FATAL: semctl(1672698088, 12, SETVAL, 0) failed

Started by Qingqing Zhouabout 20 years ago6 messagesbugs
Jump to latest
#1Qingqing Zhou
zhouqq@cs.toronto.edu

I encountered an error when I fast shutdown 8.1.1 on Win2k:

FATAL: semctl(1672698088, 12, SETVAL, 0) failed: A blocking operation
was interrupted by a call to WSACancelBlockingCall.

A similar error on 8.1/win2003 was reported on pgsql-general (sorry, I can't
dig out the
original post from our web archives):

From: Niederland
Date: Tues, Dec 13 2005 9:49 am

2005-12-12 20:30:00 FATAL: semctl(50884184, 15, SETVAL, 0) failed: A
non-blocking socket operation could not be completed immediately.

---

There are two problems here:

(1) Why a socket error?
In port/win32.h, we have

#undef EAGAIN
#undef EINTR
#define EINTR WSAEINTR
#define EAGAIN WSAEWOULDBLOCK

What's the rationale of doing so?

(2) What's happened here?
It may come from PGSemaphoreReset(), and win32 semop() looks like this:

ret = WaitForMultipleObjectsEx(2, wh, FALSE, (sops[0].sem_flg &
IPC_NOWAIT) ? 0 : INFINITE, TRUE);
...
else if (ret == WAIT_OBJECT_0 + 1 || ret == WAIT_IO_COMPLETION)
{
pgwin32_dispatch_queued_signals();
errno = EINTR;
}
else if (ret == WAIT_TIMEOUT)
errno = EAGAIN;

So it seems the EINTR is caused by an incoming signal, the EAGAIN is caused
by a TIMEOUT ... any ideas?

Regards,
Qingqing

#2Bruce Momjian
bruce@momjian.us
In reply to: Qingqing Zhou (#1)
Re: FATAL: semctl(1672698088, 12, SETVAL, 0) failed

Qingqing Zhou wrote:

I encountered an error when I fast shutdown 8.1.1 on Win2k:

FATAL: semctl(1672698088, 12, SETVAL, 0) failed: A blocking operation
was interrupted by a call to WSACancelBlockingCall.

A similar error on 8.1/win2003 was reported on pgsql-general (sorry, I can't
dig out the
original post from our web archives):

From: Niederland
Date: Tues, Dec 13 2005 9:49 am

2005-12-12 20:30:00 FATAL: semctl(50884184, 15, SETVAL, 0) failed: A
non-blocking socket operation could not be completed immediately.

---

There are two problems here:

(1) Why a socket error?
In port/win32.h, we have

#undef EAGAIN
#undef EINTR
#define EINTR WSAEINTR
#define EAGAIN WSAEWOULDBLOCK

What's the rationale of doing so?

We did this so that our code could refer to EINTR/EAGAIN without
port-specific tests.

(2) What's happened here?
It may come from PGSemaphoreReset(), and win32 semop() looks like this:

ret = WaitForMultipleObjectsEx(2, wh, FALSE, (sops[0].sem_flg &
IPC_NOWAIT) ? 0 : INFINITE, TRUE);
...
else if (ret == WAIT_OBJECT_0 + 1 || ret == WAIT_IO_COMPLETION)
{
pgwin32_dispatch_queued_signals();
errno = EINTR;
}
else if (ret == WAIT_TIMEOUT)
errno = EAGAIN;

So it seems the EINTR is caused by an incoming signal, the EAGAIN is caused
by a TIMEOUT ... any ideas?

I looked at the documentation for the function:

http://msdn.microsoft.com/library/default.asp?url=/library/en-us/dllproc/base/waitformultipleobjectsex.asp

and it isn't clear what return failure values it has.
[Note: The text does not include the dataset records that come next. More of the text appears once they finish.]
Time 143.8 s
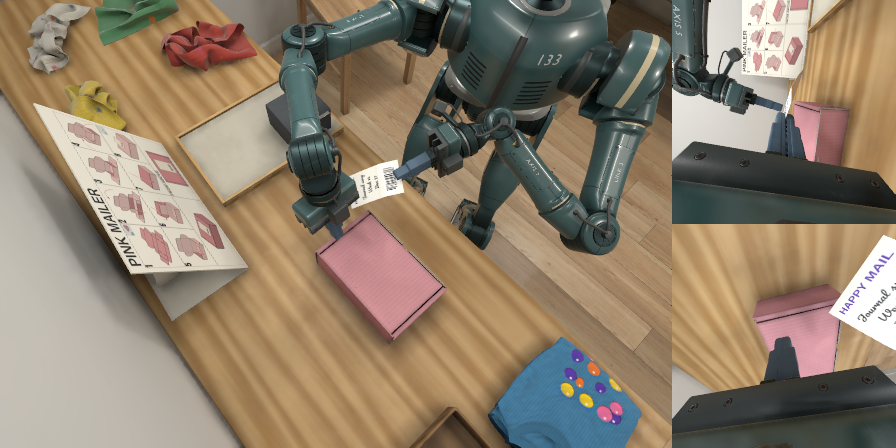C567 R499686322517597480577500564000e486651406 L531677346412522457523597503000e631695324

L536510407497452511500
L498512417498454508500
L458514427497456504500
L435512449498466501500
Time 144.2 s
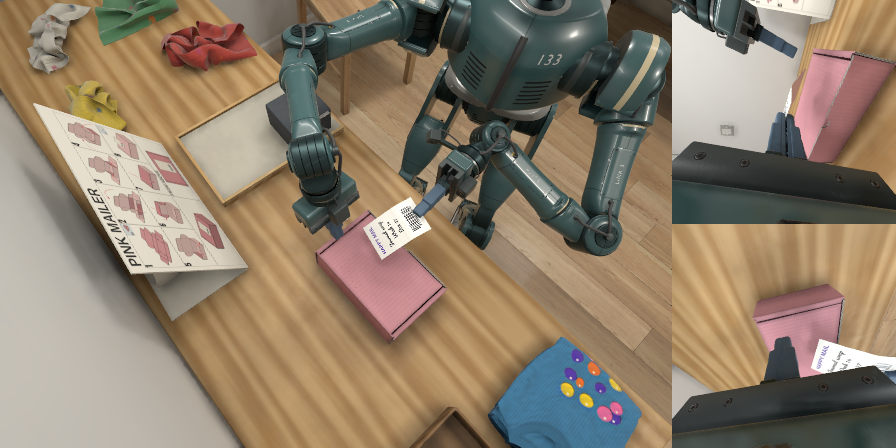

We certainly
could loop on WSAEINTR. Can you test it?

--
Bruce Momjian http://candle.pha.pa.us
SRA OSS, Inc. http://www.sraoss.com

+ If your life is a hard drive, Christ can be your backup. +

#3Qingqing Zhou
zhouqq@cs.toronto.edu
In reply to: Qingqing Zhou (#1)
Re: FATAL: semctl(1672698088, 12, SETVAL, 0) failed

"Bruce Momjian" <pgman@candle.pha.pa.us> wrote

In port/win32.h, we have

#undef EAGAIN
#undef EINTR
#define EINTR WSAEINTR
#define EAGAIN WSAEWOULDBLOCK

What's the rationale of doing so?

We did this so that our code could refer to EINTR/EAGAIN without
port-specific tests.

AFAICS, by doing so, the EINTR/EAGAIN will be translated into
WSAINTR/WSAEWOULDBLOCK through *all* the backend code. That's seems not
appropriate for the code not involving any socket stuff ... I think we need
a fix here.

(2) What's happened here?
It may come from PGSemaphoreReset(), and win32 semop() looks like this:

ret = WaitForMultipleObjectsEx(2, wh, FALSE, (sops[0].sem_flg &
IPC_NOWAIT) ? 0 : INFINITE, TRUE);
...
else if (ret == WAIT_OBJECT_0 + 1 || ret == WAIT_IO_COMPLETION)
{
pgwin32_dispatch_queued_signals();
errno = EINTR;
}
else if (ret == WAIT_TIMEOUT)
errno = EAGAIN;

So it seems the EINTR is caused by an incoming signal, the EAGAIN is

caused

by a TIMEOUT ... any ideas?

I looked at the documentation for the function:

http://msdn.microsoft.com/library/default.asp?url=/library/en-us/dllproc/base/waitformultipleobjectsex.asp

and it isn't clear what return failure values it has. We certainly
could loop on WSAEINTR. Can you test it?

Yeah, looking at other code of using semop(), we could plug in a loop in the
win32 semctl():

   /* Quickly lock/unlock the semaphore (if we can) */
+ do
+ {
+    errStatus = semop(semId, &sops, 1);
+ } while (errStatus < 0 && errno == EINTR);

if (semop(semId, &sops, 1) < 0)
return -1;

But:
(1) The EINTR problem happens rather rare, so testing it is difficult;
(2) I would rather not doing the above changes before we understand what's
happened here, especially when we have seen a EAGAIN reported here.

Regards,
Qingqing

#4Bruce Momjian
bruce@momjian.us
In reply to: Qingqing Zhou (#3)
Re: FATAL: semctl(1672698088, 12, SETVAL, 0) failed

Qingqing Zhou wrote:

"Bruce Momjian" <pgman@candle.pha.pa.us> wrote

In port/win32.h, we have

#undef EAGAIN
#undef EINTR
#define EINTR WSAEINTR
#define EAGAIN WSAEWOULDBLOCK

What's the rationale of doing so?

We did this so that our code could refer to EINTR/EAGAIN without
port-specific tests.

AFAICS, by doing so, the EINTR/EAGAIN will be translated into
WSAINTR/WSAEWOULDBLOCK through *all* the backend code. That's seems not
appropriate for the code not involving any socket stuff ... I think we need
a fix here.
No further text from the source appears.